[Note: The above video is from 2008, before Obama loved the Export-Import Bank.]
OMNI SHOREHAM HOTEL, WASHINGTON, DC — President Obama’s export-subsidy chief this morning railed against conservative critics of his agency, which provides taxpayer-backed loans and loan guarantees to U.S. exporters.
This morning, at the annual conference of the Export-Import Bank – a federal agency whose renewal was defeated in the Senate last month – Ex-Im Bank President Fred Hochberg dedicated most of the opening remarks to battling the agency’s detractors, declaring that taxpayer-backed financing doesn’t count as “corporate welfare” or even a “subsidy.”
“We still hear criticisms of Ex-Im that frankly make no sense to me,” Hochberg told the crowd, made up of about 1,000 representatives from banks, manufacturers, and export-industry companies. “Some critics don’t think Ex-Im should exist at all. They think we are just engaged in crony capitalism, that we’re just peddlers of corporate welfare.”
I am one of those critics (and, as the video above shows, so was a certain Illinois senator four years ago), and so I was interested to hear Hochberg’s counterargument.
“Really? Corporate welfare?” he asked rhetorically. “We don’t spend taxpayer money,” he said.
This claim is based on the fact that a few years back, Congress stopped appropriating new funds to back up Ex-Im loans and loan guarantees. Ex-Im covers its own operations with fees from its deals and with repayments of previous loans.
But Fannie Mae and Freddie Mac didn’t spend taxpayer money for decades – as long as things were going smoothly and defaults were near zero. Now those GSEs have cost taxpayers dearly
“Corporate welfare costs taxpayer money,” Hochberg’s repeated, as a way of protecting Ex-Im from this charge. But even before it costs taxpayers money, it’s still corporate welfare, because it is government transfering wealth from some parties to others. When Ex-Im guarantees a private loan to a Boeing customer, that means that less private financing is available for companies besides Boeing.

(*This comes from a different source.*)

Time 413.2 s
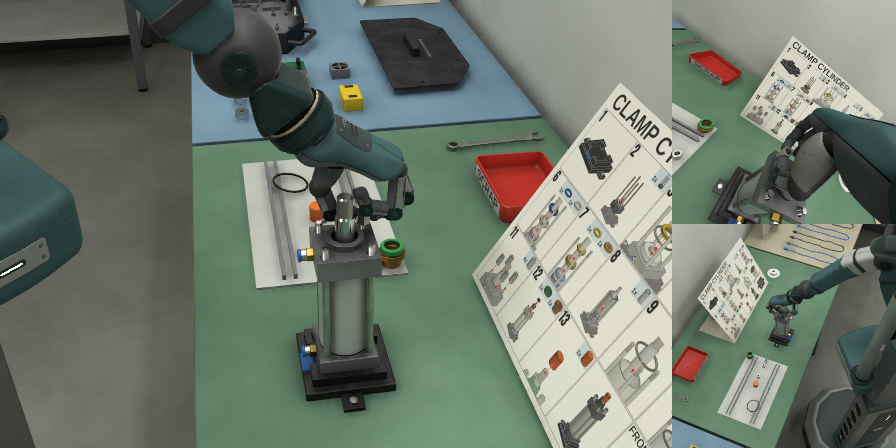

A vast majority of Ex-Im’s loan guarantee dollars subsidize Boeing sales, so Ex-Im is a government agency that redistributes financing from other businesses to Boeing – even if the money is private bank money rather than taxpayer money.
But Hochberg’s next claim was even bolder: “We don’t provide subsidies.”
Ex-Im, backed by the “full faith and credit of the United States,” as Hochberg put it in the same talk, guarantees private-bank loans and issues its own direct loans to foreign buyers so that those buyers will buy American goods. This allows for lower interest rates for the exporters than they would get in a free market. And taxpayers bear the risk. How is this not a subsidy?
Hochberg’s strongest argument was what I call the West Side Story argument – the Sharks are going to bring guns to this fight, so we have to, even though we don’t want to.
Hochberg repeatedly said it would be “unilateral disarmament” if Ex-Im were allowed to expire. Europe and Asia both subsidize their exports, so we have to, also. “We’ve got to compete in the world as it is, not as we’d like it to be.”
Here, Hochberg made his most interesting argument, almost implying that he would support multilateral disarmament.
Of Ex-Im critics, Hochberg said:
You know what? I agree. So does President Obama.
He then spoke of trade negotiations.
So Obama says export subsidies – which aren’t subsidies – are crucial. But now team Obama is suggesting we could wind them down if other countries do the same? If so, that’s progress.